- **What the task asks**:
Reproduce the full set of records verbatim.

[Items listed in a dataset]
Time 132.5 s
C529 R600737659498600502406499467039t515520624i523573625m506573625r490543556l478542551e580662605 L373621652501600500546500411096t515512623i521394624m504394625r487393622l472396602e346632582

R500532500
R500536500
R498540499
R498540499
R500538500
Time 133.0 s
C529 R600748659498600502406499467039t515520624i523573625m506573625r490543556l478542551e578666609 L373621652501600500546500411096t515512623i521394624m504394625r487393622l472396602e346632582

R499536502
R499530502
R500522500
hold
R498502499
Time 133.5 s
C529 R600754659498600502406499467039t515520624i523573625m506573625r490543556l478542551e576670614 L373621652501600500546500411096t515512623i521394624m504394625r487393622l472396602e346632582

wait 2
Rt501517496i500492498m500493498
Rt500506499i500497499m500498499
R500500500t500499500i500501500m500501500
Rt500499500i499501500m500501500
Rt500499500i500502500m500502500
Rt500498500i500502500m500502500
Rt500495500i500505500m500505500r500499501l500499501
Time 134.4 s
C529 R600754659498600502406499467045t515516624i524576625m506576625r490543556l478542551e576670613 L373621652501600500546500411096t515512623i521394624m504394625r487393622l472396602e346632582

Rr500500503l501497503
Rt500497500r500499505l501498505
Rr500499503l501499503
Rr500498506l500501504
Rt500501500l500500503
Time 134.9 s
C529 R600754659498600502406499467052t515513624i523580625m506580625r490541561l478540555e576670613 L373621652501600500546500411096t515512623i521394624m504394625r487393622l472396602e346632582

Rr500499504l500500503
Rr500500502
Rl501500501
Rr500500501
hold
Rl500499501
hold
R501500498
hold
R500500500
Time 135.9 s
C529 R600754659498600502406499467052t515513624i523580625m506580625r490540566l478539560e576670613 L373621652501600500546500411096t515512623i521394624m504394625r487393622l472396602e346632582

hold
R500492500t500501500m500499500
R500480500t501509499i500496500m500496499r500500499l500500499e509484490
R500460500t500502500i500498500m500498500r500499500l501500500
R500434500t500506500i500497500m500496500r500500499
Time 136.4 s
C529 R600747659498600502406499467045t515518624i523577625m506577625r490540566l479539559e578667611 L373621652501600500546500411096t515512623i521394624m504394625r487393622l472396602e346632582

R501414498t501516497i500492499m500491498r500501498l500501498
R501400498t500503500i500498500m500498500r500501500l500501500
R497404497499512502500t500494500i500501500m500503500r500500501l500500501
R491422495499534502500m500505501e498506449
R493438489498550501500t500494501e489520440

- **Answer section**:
Time 132.5 s
C529 R600737659498600502406499467039t515520624i523573625m506573625r490543556l478542551e580662605 L373621652501600500546500411096t515512623i521394624m504394625r487393622l472396602e346632582

R500532500
R500536500
R498540499
R498540499
R500538500
Time 133.0 s
C529 R600748659498600502406499467039t515520624i523573625m506573625r490543556l478542551e578666609 L373621652501600500546500411096t515512623i521394624m504394625r487393622l472396602e346632582

R499536502
R499530502
R500522500
hold
R498502499
Time 133.5 s
C529 R600754659498600502406499467039t515520624i523573625m506573625r490543556l478542551e576670614 L373621652501600500546500411096t515512623i521394624m504394625r487393622l472396602e346632582

wait 2
Rt501517496i500492498m500493498
Rt500506499i500497499m500498499
R500500500t500499500i500501500m500501500
Rt500499500i499501500m500501500
Rt500499500i500502500m500502500
Rt500498500i500502500m500502500
Rt500495500i500505500m500505500r500499501l500499501
Time 134.4 s
C529 R600754659498600502406499467045t515516624i524576625m506576625r490543556l478542551e576670613 L373621652501600500546500411096t515512623i521394624m504394625r487393622l472396602e346632582

Rr500500503l501497503
Rt500497500r500499505l501498505
Rr500499503l501499503
Rr500498506l500501504
Rt500501500l500500503
Time 134.9 s
C529 R600754659498600502406499467052t515513624i523580625m506580625r490541561l478540555e576670613 L373621652501600500546500411096t515512623i521394624m504394625r487393622l472396602e346632582

Rr500499504l500500503
Rr500500502
Rl501500501
Rr500500501
hold
Rl500499501
hold
R501500498
hold
R500500500
Time 135.9 s
C529 R600754659498600502406499467052t515513624i523580625m506580625r490540566l478539560e576670613 L373621652501600500546500411096t515512623i521394624m504394625r487393622l472396602e346632582

hold
R500492500t500501500m500499500
R500480500t501509499i500496500m500496499r500500499l500500499e509484490
R500460500t500502500i500498500m500498500r500499500l501500500
R500434500t500506500i500497500m500496500r500500499
Time 136.4 s
C529 R600747659498600502406499467045t515518624i523577625m506577625r490540566l479539559e578667611 L373621652501600500546500411096t515512623i521394624m504394625r487393622l472396602e346632582

R501414498t501516497i500492499m500491498r500501498l500501498
R501400498t500503500i500498500m500498500r500501500l500501500
R497404497499512502500t500494500i500501500m500503500r500500501l500500501
R491422495499534502500m500505501e498506449
R493438489498550501500t500494501e489520440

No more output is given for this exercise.